Order No.1 is spent. 2. The application is premised on the grounds on its face and the averments in the supporting affidavit of Alfred Ogolla Adol the applicant. It is deponed that this matter being Siaya ELC Case No. 51 of 2021 was heard by this court and judgement delivered on 19th September 2024. That being aggrieved by the Judgment/Decision the applicant preferred an Appeal against the said judgment/decision by filing a Notice of Appeal. A copy of the Notice of Appeal is annexed as AOA- 1.

3. It is deponed that the Respondent/Defendant is likely to evict the applicant from the suit land and/or interfere with the same based on the said judgement. The appeal would therefore be rendered nugatory should the Honorable court fail to grant a stay of execution of the decree.

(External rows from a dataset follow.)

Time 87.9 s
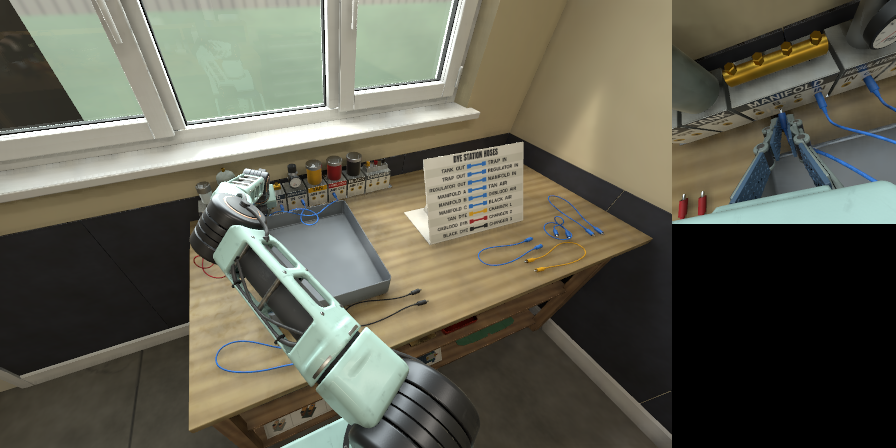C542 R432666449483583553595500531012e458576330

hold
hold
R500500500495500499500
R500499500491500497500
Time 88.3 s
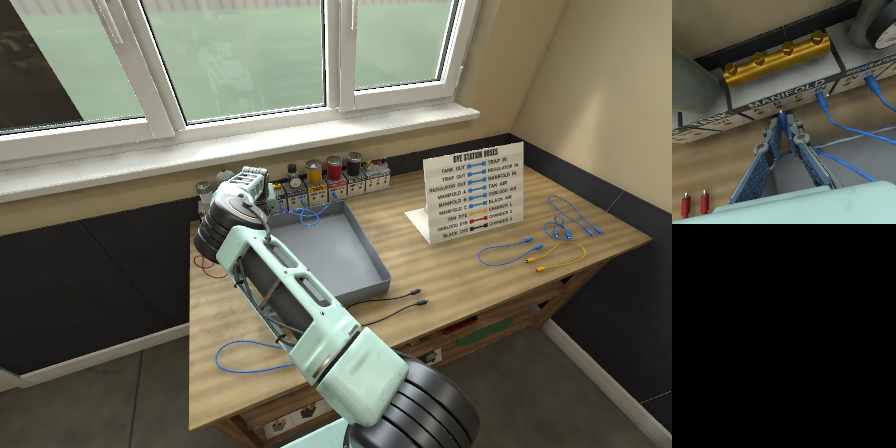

4. It is averred that the orders sought are in the best interest of justice and if the Honourable court delays to consider the Application, substantial loss shall be occasioned to the applicant together with his family may be evicted and/or rendered homeless as the Defendant/Respondent is likely to evict them from the suit land and/or subdivide the same and/or dispose of it.

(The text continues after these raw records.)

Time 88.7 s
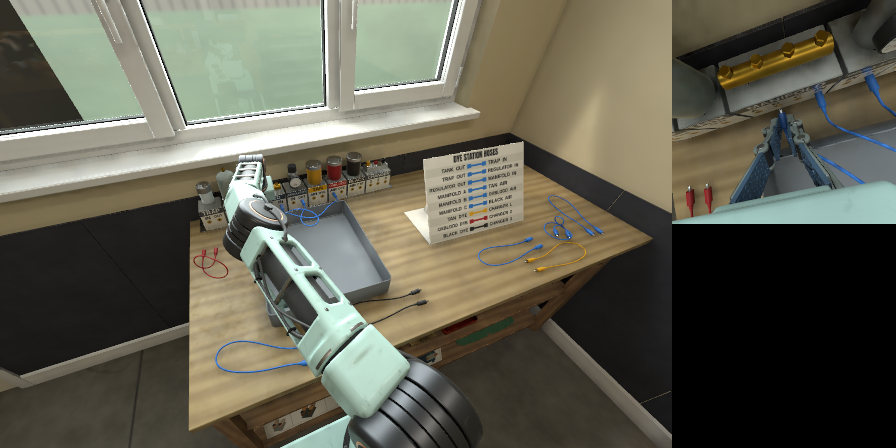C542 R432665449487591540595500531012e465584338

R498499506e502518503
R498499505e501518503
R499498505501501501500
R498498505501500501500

5. It is reiterated that the effect of the judgement would be to render the applicant homeless and/or transferring and/or evicting him from the suit land. The applicant avers that no prejudice will be occasioned to the Defendant/Respondent as he is occupying a portion of the suit parcel.

6. The application is opposed by the replying affidavit of Joseph Onyango Yuaya the Defendant/Respondent sworn on 24/10/2024. It is deponed that the plaintiff does not have or possess any home in the land parcel E/Ugenya/Kathieno B/694 and 695 and is lying to the court. That the plaintiff is settled in parcel E/Ugenya/Kathieno B/657 where he has a home alongside other properties. A copy of a green card is annexed as JOY1. That the plaintiff has sold off part of his land and was now under pressure to encroach into the defendants parcels.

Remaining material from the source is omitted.